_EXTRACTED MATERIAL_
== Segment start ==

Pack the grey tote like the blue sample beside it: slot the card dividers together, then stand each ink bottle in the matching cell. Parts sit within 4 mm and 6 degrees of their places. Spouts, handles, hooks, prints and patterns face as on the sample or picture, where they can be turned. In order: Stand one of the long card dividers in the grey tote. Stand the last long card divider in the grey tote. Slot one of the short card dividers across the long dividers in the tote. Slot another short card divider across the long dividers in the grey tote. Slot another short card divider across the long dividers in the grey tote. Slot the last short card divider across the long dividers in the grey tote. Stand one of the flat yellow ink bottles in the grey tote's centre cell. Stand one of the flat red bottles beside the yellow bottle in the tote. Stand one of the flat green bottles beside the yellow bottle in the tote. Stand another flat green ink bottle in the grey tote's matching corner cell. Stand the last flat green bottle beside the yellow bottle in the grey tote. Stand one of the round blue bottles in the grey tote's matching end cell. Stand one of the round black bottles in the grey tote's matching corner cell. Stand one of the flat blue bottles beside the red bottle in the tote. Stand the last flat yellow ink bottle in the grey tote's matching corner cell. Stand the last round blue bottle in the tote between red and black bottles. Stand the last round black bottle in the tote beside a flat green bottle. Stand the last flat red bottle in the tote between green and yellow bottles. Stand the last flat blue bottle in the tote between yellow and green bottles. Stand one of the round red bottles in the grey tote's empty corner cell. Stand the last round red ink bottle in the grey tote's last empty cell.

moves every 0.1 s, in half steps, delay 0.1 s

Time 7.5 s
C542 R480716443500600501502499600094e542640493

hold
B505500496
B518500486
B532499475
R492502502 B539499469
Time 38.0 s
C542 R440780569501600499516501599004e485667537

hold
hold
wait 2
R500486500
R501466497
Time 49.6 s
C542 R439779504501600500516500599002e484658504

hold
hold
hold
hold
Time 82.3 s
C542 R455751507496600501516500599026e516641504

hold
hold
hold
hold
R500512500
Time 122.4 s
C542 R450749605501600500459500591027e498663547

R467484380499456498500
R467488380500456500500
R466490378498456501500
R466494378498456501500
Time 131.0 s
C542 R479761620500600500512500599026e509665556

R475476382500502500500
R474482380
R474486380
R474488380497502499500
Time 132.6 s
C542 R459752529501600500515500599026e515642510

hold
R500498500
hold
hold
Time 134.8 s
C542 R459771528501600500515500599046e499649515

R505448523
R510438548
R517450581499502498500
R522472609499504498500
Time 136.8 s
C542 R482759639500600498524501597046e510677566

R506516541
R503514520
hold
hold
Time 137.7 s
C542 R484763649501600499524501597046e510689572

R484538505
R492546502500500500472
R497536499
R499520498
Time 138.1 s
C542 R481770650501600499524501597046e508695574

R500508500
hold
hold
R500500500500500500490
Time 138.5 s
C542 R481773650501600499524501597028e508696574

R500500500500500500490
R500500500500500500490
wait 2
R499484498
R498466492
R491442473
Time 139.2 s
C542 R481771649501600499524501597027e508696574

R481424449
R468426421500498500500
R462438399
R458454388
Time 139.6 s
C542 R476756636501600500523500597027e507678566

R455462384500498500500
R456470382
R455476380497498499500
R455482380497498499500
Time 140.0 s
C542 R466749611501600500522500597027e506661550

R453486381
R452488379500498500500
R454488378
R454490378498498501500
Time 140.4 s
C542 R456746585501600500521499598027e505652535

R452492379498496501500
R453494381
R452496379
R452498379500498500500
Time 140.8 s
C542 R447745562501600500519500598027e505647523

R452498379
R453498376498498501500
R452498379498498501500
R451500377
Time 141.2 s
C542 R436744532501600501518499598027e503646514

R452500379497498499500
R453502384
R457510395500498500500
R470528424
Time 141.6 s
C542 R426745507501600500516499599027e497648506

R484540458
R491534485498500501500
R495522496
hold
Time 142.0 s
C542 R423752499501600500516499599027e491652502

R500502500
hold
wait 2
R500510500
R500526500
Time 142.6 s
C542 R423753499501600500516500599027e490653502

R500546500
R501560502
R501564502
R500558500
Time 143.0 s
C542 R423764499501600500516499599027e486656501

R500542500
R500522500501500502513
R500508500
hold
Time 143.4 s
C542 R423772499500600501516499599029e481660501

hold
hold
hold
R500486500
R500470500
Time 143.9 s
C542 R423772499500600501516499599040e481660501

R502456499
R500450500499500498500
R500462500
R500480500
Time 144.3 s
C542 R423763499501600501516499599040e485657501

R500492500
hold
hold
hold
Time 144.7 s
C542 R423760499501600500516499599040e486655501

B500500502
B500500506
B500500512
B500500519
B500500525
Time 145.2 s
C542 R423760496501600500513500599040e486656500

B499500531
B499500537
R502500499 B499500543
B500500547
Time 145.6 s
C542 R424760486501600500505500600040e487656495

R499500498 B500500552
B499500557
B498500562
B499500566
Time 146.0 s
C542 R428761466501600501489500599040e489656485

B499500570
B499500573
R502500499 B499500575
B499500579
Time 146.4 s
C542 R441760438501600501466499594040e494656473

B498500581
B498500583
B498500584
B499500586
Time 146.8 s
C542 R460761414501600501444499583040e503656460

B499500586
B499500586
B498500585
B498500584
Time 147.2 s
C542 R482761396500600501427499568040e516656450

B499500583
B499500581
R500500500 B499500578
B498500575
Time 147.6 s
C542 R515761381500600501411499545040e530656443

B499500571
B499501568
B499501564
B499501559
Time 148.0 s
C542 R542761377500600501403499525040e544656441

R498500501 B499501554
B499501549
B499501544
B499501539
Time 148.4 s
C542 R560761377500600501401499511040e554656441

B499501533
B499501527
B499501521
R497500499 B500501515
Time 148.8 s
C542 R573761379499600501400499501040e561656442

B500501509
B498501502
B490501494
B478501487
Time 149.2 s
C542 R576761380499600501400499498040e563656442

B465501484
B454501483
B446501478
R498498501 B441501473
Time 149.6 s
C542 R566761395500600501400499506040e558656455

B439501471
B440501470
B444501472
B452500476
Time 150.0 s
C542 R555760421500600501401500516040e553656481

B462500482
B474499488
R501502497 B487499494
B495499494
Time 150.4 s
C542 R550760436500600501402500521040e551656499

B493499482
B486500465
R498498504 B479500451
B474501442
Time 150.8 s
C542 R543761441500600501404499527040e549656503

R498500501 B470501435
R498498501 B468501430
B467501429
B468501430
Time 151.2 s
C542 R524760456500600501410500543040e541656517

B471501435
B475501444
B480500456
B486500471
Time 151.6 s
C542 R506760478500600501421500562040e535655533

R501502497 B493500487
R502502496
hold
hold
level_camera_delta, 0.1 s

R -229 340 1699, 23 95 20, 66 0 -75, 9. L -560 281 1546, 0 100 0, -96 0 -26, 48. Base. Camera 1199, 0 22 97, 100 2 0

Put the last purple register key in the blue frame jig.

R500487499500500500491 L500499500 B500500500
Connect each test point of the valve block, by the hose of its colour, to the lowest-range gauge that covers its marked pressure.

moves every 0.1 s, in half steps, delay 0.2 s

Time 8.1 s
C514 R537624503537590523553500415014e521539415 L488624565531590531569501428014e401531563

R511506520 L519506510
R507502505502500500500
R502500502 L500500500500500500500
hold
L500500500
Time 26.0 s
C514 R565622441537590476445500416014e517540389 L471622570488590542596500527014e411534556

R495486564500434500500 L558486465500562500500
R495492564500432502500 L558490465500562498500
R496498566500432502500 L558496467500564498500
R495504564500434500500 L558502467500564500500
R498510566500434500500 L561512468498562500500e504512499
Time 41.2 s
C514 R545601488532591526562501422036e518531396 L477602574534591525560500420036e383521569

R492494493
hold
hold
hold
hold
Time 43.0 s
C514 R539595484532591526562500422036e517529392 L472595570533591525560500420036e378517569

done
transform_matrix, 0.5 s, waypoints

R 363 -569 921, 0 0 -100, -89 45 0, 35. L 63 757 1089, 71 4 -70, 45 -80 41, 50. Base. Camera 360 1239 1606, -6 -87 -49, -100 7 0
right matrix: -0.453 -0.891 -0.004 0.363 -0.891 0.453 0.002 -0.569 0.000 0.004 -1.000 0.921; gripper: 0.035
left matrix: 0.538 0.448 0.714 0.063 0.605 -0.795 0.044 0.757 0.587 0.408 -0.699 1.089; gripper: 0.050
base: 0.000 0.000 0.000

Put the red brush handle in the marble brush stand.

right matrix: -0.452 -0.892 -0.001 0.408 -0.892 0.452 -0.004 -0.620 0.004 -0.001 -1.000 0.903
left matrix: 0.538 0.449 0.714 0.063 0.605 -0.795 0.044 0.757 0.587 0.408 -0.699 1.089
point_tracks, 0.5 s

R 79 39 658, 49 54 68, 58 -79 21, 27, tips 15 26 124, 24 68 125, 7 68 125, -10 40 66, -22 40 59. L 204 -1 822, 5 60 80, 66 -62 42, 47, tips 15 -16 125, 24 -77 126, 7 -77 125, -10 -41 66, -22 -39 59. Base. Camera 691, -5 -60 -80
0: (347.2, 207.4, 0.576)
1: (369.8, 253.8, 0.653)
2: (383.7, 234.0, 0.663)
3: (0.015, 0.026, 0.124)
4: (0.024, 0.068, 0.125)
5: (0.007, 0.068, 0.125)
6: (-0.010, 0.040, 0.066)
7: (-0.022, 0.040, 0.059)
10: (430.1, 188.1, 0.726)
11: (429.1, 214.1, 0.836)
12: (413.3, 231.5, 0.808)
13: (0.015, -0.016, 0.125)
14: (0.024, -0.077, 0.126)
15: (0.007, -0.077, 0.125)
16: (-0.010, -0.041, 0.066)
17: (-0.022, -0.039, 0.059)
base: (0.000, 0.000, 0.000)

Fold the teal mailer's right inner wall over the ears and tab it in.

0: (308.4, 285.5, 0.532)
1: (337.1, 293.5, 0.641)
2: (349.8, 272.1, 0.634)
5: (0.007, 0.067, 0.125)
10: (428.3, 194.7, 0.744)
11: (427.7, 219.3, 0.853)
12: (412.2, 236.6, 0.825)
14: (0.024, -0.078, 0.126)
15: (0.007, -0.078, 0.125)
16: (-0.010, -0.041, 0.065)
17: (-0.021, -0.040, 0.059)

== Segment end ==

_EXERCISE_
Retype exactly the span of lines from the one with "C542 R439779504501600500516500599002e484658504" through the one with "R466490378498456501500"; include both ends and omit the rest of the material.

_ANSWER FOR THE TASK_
C542 R439779504501600500516500599002e484658504

hold
hold
hold
hold
Time 82.3 s
C542 R455751507496600501516500599026e516641504

hold
hold
hold
hold
R500512500
Time 122.4 s
C542 R450749605501600500459500591027e498663547

R467484380499456498500
R467488380500456500500
R466490378498456501500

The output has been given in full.